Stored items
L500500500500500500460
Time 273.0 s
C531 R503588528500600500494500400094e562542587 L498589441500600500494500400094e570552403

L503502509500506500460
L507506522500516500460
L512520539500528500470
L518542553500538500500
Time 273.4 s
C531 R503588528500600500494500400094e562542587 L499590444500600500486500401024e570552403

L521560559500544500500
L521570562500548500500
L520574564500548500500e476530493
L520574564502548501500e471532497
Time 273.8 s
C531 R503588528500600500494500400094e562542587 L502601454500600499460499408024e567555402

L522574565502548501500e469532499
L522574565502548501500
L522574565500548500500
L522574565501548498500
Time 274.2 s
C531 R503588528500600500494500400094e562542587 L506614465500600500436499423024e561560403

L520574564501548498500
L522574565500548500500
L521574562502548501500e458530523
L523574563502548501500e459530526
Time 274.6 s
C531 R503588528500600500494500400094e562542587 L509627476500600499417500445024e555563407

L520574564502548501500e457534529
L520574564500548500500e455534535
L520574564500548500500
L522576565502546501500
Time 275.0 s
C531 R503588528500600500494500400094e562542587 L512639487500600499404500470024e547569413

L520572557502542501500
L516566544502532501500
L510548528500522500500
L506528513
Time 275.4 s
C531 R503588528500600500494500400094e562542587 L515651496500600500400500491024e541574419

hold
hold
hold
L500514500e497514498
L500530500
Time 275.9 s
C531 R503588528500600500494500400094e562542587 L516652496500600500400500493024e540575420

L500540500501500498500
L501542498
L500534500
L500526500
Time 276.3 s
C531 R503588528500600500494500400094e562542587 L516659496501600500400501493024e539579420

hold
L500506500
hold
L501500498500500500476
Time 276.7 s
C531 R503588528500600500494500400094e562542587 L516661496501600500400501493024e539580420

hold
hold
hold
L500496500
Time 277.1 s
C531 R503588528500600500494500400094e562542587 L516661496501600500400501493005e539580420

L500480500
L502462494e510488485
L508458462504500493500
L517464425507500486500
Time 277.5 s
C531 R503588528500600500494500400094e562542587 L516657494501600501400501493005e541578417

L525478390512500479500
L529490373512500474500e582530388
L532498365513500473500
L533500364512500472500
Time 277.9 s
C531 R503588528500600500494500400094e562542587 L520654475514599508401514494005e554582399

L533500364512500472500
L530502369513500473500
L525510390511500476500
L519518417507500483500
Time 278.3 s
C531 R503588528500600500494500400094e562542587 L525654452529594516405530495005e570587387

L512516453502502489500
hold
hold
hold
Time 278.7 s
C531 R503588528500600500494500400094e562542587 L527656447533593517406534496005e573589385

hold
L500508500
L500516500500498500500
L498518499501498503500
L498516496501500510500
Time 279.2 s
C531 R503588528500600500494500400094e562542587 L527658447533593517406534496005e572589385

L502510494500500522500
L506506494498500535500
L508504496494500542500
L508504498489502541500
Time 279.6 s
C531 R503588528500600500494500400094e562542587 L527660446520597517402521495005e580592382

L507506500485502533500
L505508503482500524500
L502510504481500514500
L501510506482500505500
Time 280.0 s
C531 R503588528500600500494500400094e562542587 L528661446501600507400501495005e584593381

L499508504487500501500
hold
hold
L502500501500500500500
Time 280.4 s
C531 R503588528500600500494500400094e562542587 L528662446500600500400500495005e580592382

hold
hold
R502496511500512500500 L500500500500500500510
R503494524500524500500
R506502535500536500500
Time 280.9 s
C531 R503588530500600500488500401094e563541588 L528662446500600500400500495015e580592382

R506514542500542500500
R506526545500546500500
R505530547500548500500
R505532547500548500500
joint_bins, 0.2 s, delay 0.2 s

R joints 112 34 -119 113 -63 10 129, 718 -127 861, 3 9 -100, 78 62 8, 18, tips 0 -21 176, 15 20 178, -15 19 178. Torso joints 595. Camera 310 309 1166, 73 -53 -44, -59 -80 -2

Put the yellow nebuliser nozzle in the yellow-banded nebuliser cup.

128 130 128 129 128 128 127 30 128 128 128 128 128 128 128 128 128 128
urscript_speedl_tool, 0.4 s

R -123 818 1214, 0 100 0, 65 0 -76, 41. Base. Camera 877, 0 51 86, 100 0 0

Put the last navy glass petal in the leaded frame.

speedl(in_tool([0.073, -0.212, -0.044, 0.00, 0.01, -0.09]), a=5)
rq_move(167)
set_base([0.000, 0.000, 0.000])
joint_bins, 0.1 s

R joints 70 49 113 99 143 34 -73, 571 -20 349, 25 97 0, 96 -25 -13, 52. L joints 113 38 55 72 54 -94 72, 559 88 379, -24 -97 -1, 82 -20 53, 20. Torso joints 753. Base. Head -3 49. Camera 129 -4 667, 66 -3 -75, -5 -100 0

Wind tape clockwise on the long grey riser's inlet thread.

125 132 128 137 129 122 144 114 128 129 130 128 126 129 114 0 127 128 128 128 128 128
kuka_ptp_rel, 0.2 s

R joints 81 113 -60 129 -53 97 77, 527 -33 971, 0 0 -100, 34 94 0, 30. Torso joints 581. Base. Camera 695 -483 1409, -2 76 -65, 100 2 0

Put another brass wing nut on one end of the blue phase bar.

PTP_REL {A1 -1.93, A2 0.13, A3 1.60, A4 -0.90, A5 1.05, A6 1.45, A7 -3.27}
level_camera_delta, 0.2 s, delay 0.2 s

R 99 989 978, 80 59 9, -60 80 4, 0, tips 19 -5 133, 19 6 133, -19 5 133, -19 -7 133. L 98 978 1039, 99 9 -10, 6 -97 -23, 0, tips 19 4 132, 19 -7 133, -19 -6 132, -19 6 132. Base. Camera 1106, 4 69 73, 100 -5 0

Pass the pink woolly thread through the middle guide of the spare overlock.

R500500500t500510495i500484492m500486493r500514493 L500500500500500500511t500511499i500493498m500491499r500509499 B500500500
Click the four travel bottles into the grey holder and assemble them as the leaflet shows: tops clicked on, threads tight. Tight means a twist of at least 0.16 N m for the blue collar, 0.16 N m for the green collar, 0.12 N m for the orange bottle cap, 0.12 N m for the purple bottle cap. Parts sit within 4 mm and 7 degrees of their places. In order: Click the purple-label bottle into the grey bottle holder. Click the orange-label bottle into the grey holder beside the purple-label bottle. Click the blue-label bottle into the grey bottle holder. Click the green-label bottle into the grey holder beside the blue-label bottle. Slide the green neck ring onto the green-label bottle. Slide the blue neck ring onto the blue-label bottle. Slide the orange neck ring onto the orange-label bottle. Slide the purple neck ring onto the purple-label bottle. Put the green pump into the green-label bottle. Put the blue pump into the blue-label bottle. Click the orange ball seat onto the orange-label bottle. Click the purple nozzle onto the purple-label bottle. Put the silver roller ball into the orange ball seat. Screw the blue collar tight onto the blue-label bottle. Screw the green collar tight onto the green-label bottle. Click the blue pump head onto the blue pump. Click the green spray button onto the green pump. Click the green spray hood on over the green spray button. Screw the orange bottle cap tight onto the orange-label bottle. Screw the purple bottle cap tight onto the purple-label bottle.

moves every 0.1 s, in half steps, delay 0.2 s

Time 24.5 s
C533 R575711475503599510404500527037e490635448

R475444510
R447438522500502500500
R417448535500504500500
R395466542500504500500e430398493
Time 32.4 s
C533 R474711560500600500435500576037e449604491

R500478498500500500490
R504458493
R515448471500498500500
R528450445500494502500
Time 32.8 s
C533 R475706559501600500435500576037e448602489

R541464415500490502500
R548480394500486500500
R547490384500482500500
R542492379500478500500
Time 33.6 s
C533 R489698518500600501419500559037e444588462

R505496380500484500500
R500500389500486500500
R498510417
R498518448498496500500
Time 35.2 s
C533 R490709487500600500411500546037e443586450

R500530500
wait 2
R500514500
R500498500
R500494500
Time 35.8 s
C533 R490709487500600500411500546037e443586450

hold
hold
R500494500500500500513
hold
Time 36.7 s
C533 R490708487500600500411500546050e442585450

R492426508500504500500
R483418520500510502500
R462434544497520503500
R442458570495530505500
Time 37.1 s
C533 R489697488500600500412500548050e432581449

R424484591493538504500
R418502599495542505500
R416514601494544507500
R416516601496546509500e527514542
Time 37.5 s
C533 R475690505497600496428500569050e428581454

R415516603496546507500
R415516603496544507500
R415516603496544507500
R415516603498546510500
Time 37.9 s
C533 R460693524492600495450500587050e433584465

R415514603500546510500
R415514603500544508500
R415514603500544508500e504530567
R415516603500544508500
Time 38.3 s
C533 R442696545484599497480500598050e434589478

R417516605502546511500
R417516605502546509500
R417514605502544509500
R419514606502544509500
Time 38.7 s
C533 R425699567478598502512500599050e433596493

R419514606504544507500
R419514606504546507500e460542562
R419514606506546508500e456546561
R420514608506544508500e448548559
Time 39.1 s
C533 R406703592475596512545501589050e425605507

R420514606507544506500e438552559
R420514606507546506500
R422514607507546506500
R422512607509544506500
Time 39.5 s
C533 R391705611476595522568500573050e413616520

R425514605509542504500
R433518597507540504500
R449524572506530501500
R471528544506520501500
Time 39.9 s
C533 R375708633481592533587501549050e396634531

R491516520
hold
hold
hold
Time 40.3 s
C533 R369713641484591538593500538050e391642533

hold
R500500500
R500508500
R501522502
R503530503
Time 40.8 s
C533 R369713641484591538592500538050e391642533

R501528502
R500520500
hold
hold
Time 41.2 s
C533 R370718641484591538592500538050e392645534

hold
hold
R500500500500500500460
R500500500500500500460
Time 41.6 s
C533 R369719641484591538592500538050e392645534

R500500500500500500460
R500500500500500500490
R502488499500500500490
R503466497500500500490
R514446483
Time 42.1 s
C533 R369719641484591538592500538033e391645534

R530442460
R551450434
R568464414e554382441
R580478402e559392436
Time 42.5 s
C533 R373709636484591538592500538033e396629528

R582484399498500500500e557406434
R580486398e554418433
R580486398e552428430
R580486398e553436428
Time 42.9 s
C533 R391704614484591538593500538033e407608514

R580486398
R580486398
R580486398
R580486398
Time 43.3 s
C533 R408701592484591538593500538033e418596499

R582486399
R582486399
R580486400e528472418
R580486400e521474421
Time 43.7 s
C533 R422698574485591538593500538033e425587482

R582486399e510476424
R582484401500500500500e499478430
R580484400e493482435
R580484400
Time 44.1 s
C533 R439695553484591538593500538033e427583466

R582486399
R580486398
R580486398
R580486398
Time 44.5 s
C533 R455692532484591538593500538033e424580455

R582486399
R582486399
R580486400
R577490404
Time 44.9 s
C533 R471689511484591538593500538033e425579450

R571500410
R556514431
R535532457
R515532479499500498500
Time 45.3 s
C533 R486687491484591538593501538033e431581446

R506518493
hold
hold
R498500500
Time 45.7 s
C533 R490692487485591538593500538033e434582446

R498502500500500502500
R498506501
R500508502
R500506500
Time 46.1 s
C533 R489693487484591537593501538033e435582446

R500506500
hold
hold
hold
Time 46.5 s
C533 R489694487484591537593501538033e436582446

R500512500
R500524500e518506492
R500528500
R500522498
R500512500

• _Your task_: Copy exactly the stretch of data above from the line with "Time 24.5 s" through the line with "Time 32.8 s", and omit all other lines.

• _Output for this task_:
Time 24.5 s
C533 R575711475503599510404500527037e490635448

R475444510
R447438522500502500500
R417448535500504500500
R395466542500504500500e430398493
Time 32.4 s
C533 R474711560500600500435500576037e449604491

R500478498500500500490
R504458493
R515448471500498500500
R528450445500494502500
Time 32.8 s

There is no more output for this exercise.